Thein Sein, who will leave office in March could “leave a lasting legacy by fulfilling his stated commitment to release all political prisoners,” he said. “Otherwise, he will be seen as little more than a transitional figure who was not committed to a real change in Burma’s political culture.”

Washington, D.C.-based Freedom House, which gave Myanmar an upward trend arrow in its Freedom in the World 2016 report, lists the country as one of 10 nations to keep an eye on this year to see whether the opposition National League for Democracy (NLD) party, which swept general elections last November, makes good on its promises of continued democratic reform.

Crackdowns on bloggers and activists

Vietnam came under fire in HRW’s report for the government’s ongoing crackdown on writers, bloggers and rights activists deemed to be against the ruling Communist Party and continued attacks on those who criticize the regime.

The report cited the beatings last year of at least 45 bloggers and activists by plainclothes police.

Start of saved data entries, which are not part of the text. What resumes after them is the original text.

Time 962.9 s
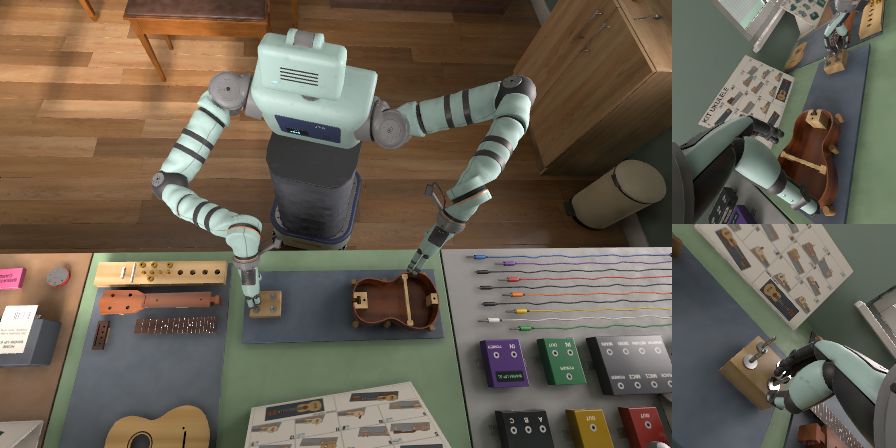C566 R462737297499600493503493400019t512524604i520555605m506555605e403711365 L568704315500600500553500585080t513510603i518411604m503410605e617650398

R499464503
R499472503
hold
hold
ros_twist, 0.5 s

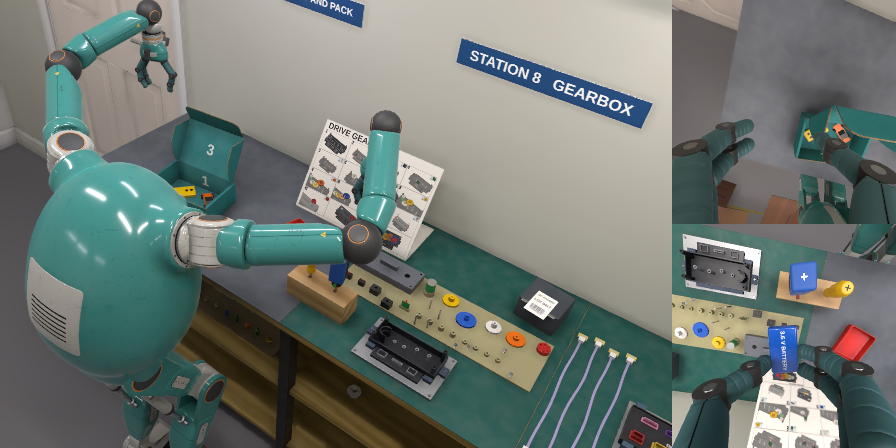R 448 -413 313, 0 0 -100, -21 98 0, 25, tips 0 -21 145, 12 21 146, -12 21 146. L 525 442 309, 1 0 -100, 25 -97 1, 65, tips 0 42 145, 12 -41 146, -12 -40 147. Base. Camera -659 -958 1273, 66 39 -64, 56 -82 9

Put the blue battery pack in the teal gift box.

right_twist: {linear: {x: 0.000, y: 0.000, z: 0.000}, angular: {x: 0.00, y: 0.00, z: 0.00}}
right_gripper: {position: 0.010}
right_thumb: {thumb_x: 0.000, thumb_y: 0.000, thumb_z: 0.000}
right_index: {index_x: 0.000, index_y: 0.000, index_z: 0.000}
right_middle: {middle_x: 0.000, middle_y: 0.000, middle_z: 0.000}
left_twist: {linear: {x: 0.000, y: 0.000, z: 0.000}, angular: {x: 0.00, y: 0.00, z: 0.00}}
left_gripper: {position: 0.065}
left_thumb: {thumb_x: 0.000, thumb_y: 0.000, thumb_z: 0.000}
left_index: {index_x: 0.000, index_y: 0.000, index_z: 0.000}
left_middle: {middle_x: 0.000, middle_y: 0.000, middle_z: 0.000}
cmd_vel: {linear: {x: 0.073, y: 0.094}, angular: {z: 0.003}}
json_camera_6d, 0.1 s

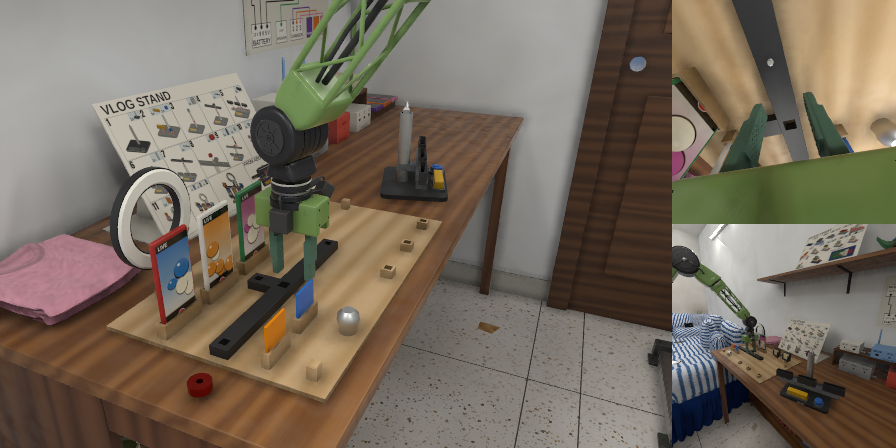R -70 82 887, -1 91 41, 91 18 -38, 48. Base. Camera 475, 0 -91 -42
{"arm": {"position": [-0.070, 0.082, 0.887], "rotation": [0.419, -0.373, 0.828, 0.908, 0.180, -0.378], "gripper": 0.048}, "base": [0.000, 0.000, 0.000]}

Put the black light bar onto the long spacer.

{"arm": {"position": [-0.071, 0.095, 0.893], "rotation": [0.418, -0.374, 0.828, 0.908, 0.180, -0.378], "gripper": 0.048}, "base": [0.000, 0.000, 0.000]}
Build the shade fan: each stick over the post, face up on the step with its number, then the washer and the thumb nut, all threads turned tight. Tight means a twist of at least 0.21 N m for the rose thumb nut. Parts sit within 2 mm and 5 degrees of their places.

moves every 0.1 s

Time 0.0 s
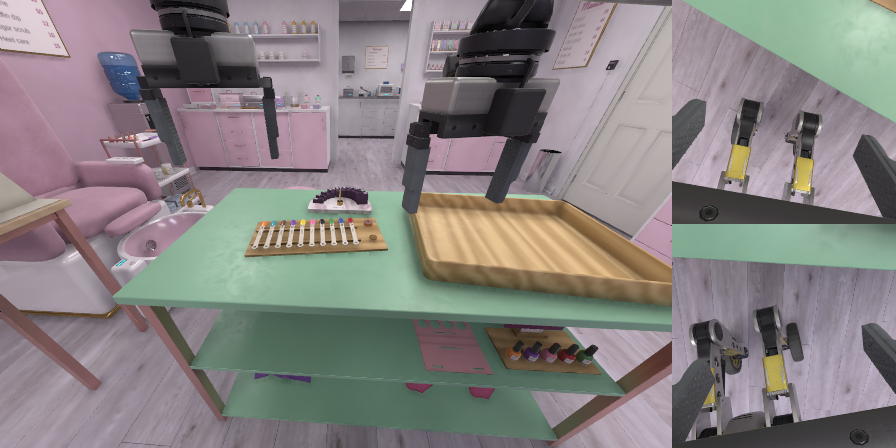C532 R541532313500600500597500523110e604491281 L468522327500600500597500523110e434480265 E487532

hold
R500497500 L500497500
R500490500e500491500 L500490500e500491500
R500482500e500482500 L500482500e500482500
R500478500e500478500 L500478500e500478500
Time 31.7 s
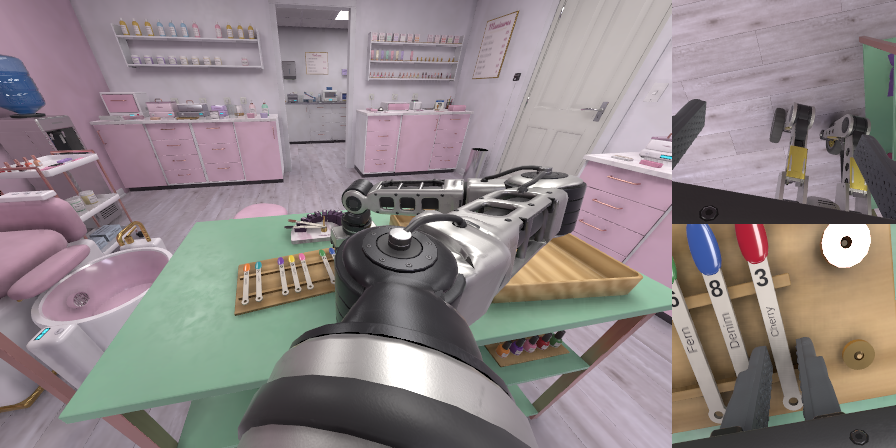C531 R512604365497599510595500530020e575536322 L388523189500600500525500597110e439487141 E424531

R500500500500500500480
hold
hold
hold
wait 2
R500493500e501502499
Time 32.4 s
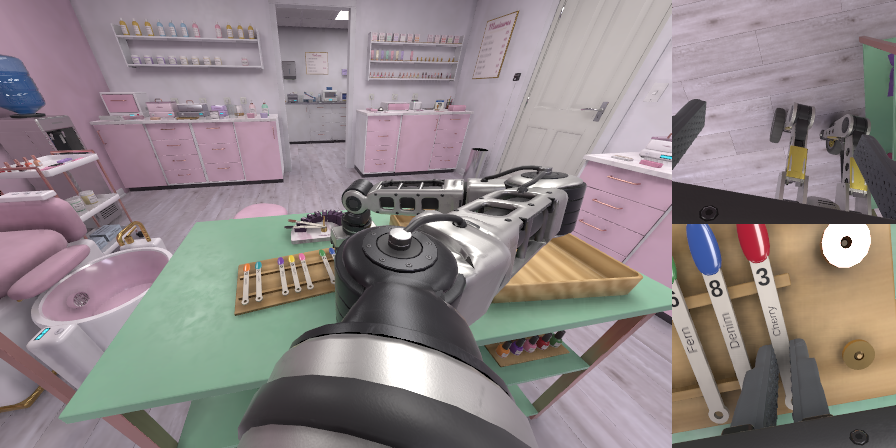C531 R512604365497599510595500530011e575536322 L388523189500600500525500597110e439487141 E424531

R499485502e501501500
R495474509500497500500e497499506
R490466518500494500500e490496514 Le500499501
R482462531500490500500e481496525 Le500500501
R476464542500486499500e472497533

It also noted that the legislature passed a revision of the country’s penal code to include the criminal conviction of bloggers and rights activists.

“As part of an international public relations campaign, the government appears to have changed tactics by arresting fewer critics and replacing prison with beatings,” Adams said. “A change from imprisonment to physical assault can hardly be called an improvement.”

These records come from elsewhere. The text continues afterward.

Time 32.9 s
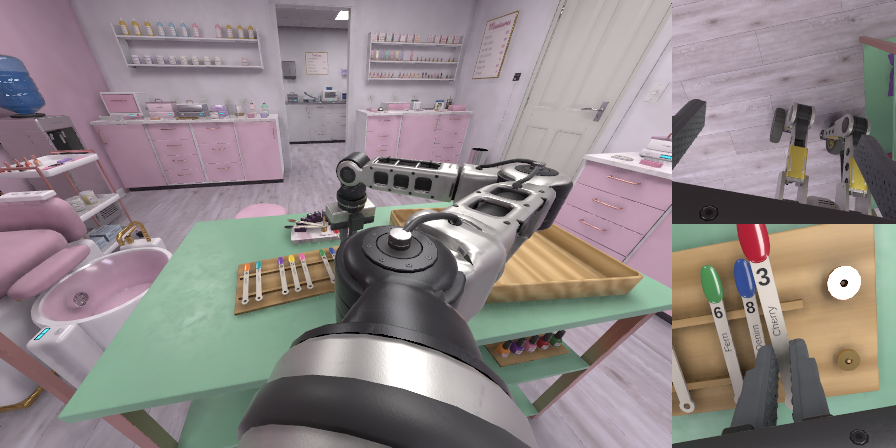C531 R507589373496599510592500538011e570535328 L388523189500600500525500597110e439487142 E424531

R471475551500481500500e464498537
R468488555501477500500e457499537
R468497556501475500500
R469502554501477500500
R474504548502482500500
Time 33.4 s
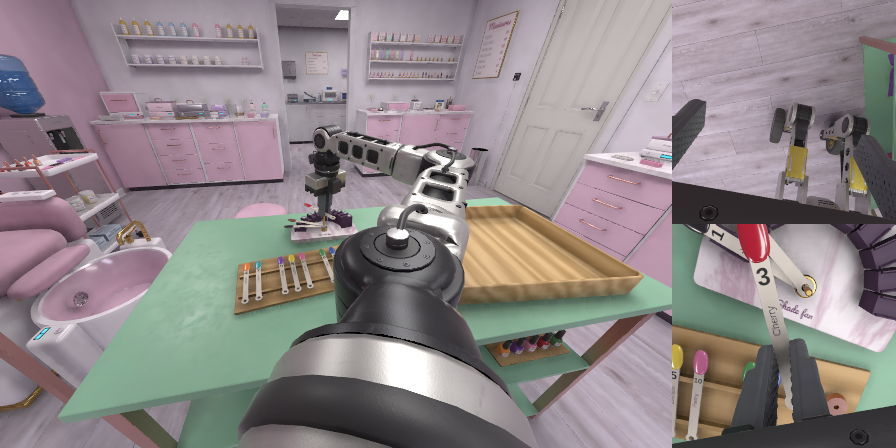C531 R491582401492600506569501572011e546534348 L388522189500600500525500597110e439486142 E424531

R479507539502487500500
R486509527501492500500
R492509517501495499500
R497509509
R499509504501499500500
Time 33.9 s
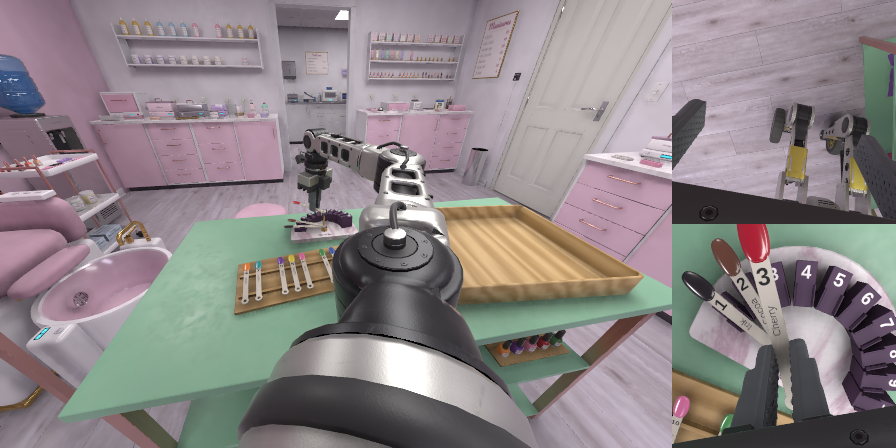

HRW did not include neighboring Laos in its World Report 2016, but Phil Robertson, the organization’s deputy Asia director, took its government to task on Monday for restrictions on freedom of the press and assembly, media censorship, and a ban on independent trade unions, as U.S. Secretary of State John Kerry paid an official visit to the country and others in the region.

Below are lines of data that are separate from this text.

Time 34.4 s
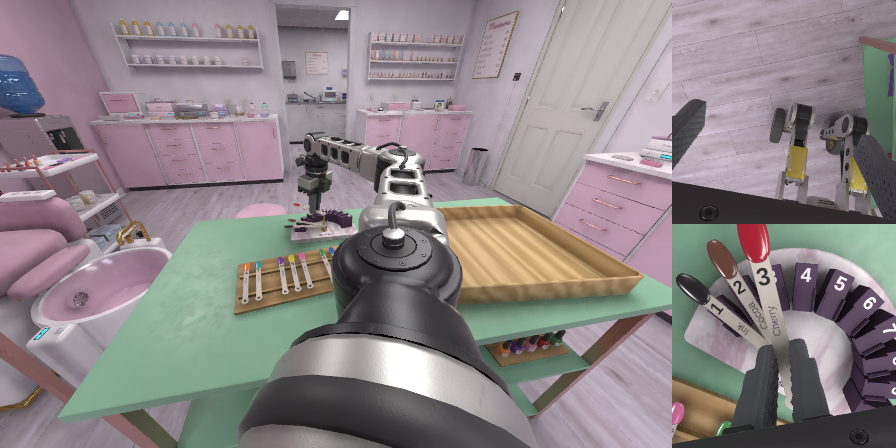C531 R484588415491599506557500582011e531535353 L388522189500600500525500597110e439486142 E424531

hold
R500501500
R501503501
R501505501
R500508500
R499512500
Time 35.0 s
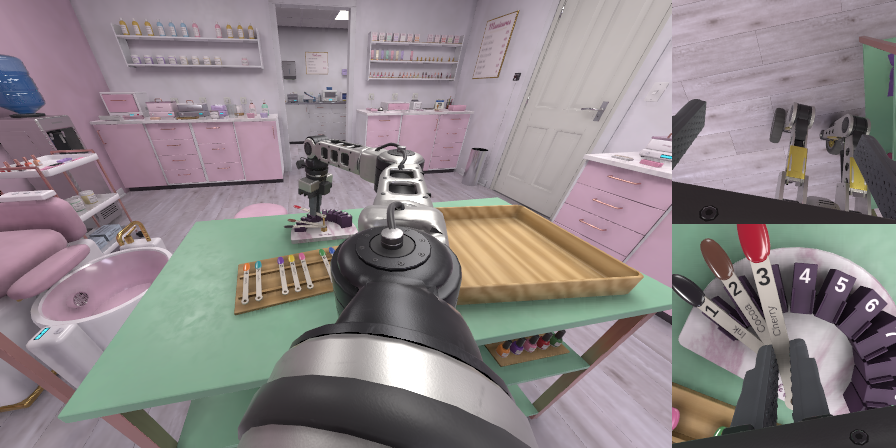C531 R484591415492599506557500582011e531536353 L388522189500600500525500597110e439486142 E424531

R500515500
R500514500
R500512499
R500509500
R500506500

“Demanding that Laos respect human rights should be a core part of every major meeting agenda going forward this year in Vientiane,” said, in a statement issued Monday, referring to the capital city’s hosting of the Association of Southeast Asian Nations (ASEAN) summit and visits by foreign leaders next November.

New Chinese laws

President Xi Jinping of China last year put in place new measures curtailing free speech on the Internet, in higher education, in traditional media, and within the ruling Chinese Communist Party (CCP), HRW’s report noted.

The government also restricted freedom of religion by destroying churches and removing crosses in Zhejiang province, which has a significant Christian population, it said.

The Chinese government enacted laws to increase censorship, surveillance of citizens and social groups, including the monitoring and harassment of five women’s rights activists and interrogations of human rights lawyers, HRW’s report said.

Freedom House weighed in on China’s anti-terrorism law passed last year to limit the activities of individuals and companies in the country. The law, which came into effect this month, requires IT firms and Internet service providers to share technical information with the government and further restricts the media’s ability to report on terror attacks.

“The anti-terrorism law is another attempt by China to limit free expression and dissent under the guise of anti-terrorism efforts,” said Mark Lagon, president of Freedom House, in a press release.

HRW also cited North Korea in its report for stepping up repression, increasing border controls, harshly punishing citizens who try to leave without official permission, tightening freedom of movement inside the nation, and cracking down on those found with information from outside the isolated country.

“[North Korean leader] Kim Jong Un and his government are fooling themselves if they think they will be able to avoid international accountability forever for their continued infliction of rights crimes on the North Korean people,” Robertson said in a statement issued Wednesday.